В разгаре такой тупиковой ситуации пациент может достаточно прямо потребовать у терапевта, чтобы тот, возмещая все пережи­тые пациентом в прошлом страдания, полностью посвятил ему свою жизнь. Но, независимо от того, насколько терапевт пытается при­способиться к требованиям пациента, рано или поздно на первый план выходят следующие темы.

Во-первых, пациент может разрушать время, точнее, терять перспективу времени; то есть он так относится к встрече с терапев­том, как будто время от сеанса к сеансу застывает и как будто па­циент и терапевт будут жить, продолжая терапию, вечно.

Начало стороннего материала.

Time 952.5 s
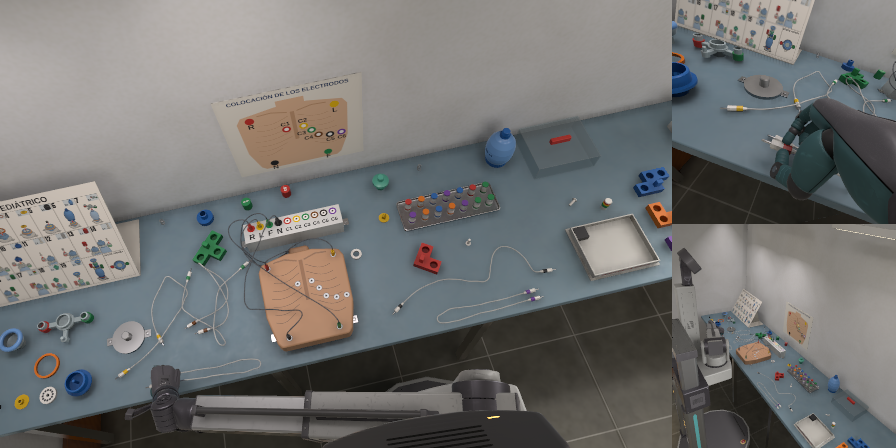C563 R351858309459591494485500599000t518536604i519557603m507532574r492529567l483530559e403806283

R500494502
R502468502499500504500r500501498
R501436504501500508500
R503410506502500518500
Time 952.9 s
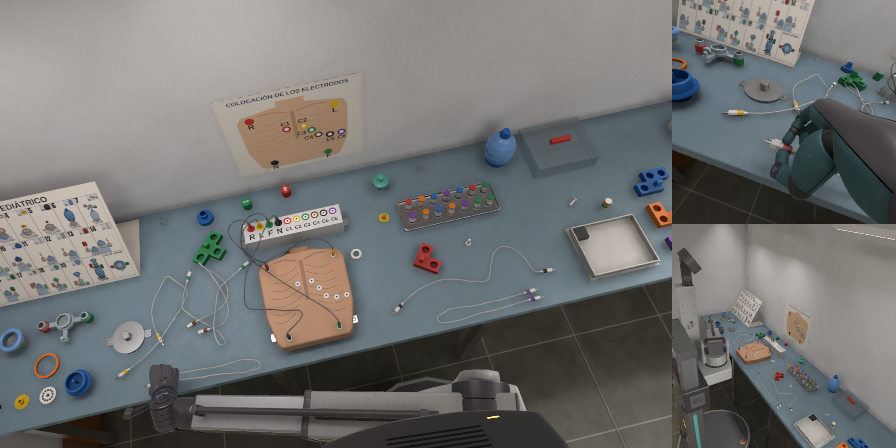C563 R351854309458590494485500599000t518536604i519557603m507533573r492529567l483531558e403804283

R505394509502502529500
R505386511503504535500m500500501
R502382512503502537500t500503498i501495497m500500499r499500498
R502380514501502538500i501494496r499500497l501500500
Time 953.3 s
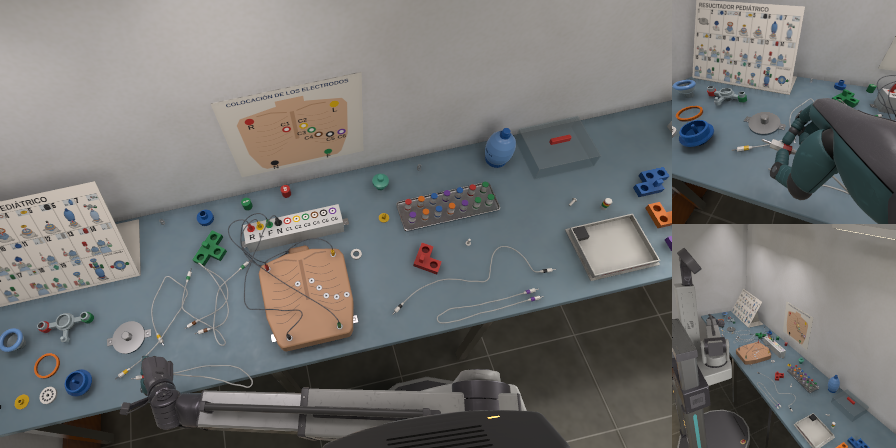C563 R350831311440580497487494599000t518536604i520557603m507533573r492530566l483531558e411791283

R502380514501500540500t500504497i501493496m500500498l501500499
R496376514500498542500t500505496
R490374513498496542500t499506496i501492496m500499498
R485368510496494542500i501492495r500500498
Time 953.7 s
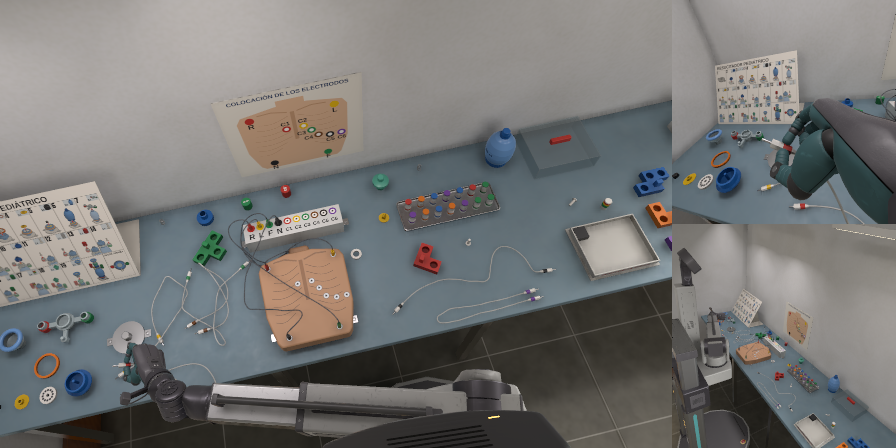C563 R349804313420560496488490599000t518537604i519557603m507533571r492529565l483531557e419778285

Во-вторых, к такому восприятию времени может прибавиться еще одно свойство: пациент игнорирует или отвергает проявления заботы терапевта и попытки помочь. Подозрительность и разруши­тельное пренебрежение к терапевту как бы стремятся разрушить любовь с помощью жестокости, причем жестокость проецируется на терапевта. Настойчивые обвинения, в которых слышится, что терапевт недостаточно любит пациента, — самая распространенная, хотя и не самая сложная форма выражения этой тенденции. Пора­зительно то, что когда терапевт действительно внутренне истощен, так что временно оставляет активные попытки работать с пациен­том, обвинения пациента нередко уменьшаются, и это поддержи­вает кошмарный бессознательный договор, приводящий к параличу и к опустошенности в психотерапевтической ситуации.

 

В-третьих, пациент может пытаться убедить терапевта в том, что данная ситуация не подлежит обычному психологическому пони­манию и эмпатии. Когда пациенту это удается, терапевт может начать думать, что он должен сменить конкретное понимание ди­намики переноса на более общие формулировки, такие как блока­да Эго, потеря способности к эмоциональному пониманию, когнитивный дефицит и тому подобное. Конечно, встречаются пациенты с ограниченными функциями Эго, например, неспособ­ные к символической коммуникации вследствие незначительной дисфункции мозга. Но, как это ни удивительно, тщательное на­чальное обследование или повторный осмотр таких неменяющихся пациентов показывает, что, в отличие от случаев незначительной дисфункции головного мозга, у них не встречается таких недостат­ков, напротив, в начале терапии многие их этих пациентов пока­зали способность к психологическому пониманию. Иногда даже самые опытные терапевты могут просить о посторонней помощи, оказавшись в ситуации, когда обычное человеческое понимание как бы не работает, и в результате из наблюдения других узнают, что пациент гораздо лучше понимает происходящее, чем о том догады­вается терапевт. (Когда приходится консультировать терапевта, такой феномен встречается удивительно часто.)

Одним словом, что-то в пациенте очень активно стремится раз­рушить время, любовь, заботу и когнитивное понимание. Я думаю, что тут терапевт сталкивается с активизацией глубочайшего уровня агрессии. Иногда такие ситуации терапевтического тупика разре­шить не удается; иногда же это можно сделать, оставаясь в рамках аналитического подхода. И в таком случае некоторые терапевтиче­ские тактики и установки становятся крайне важными.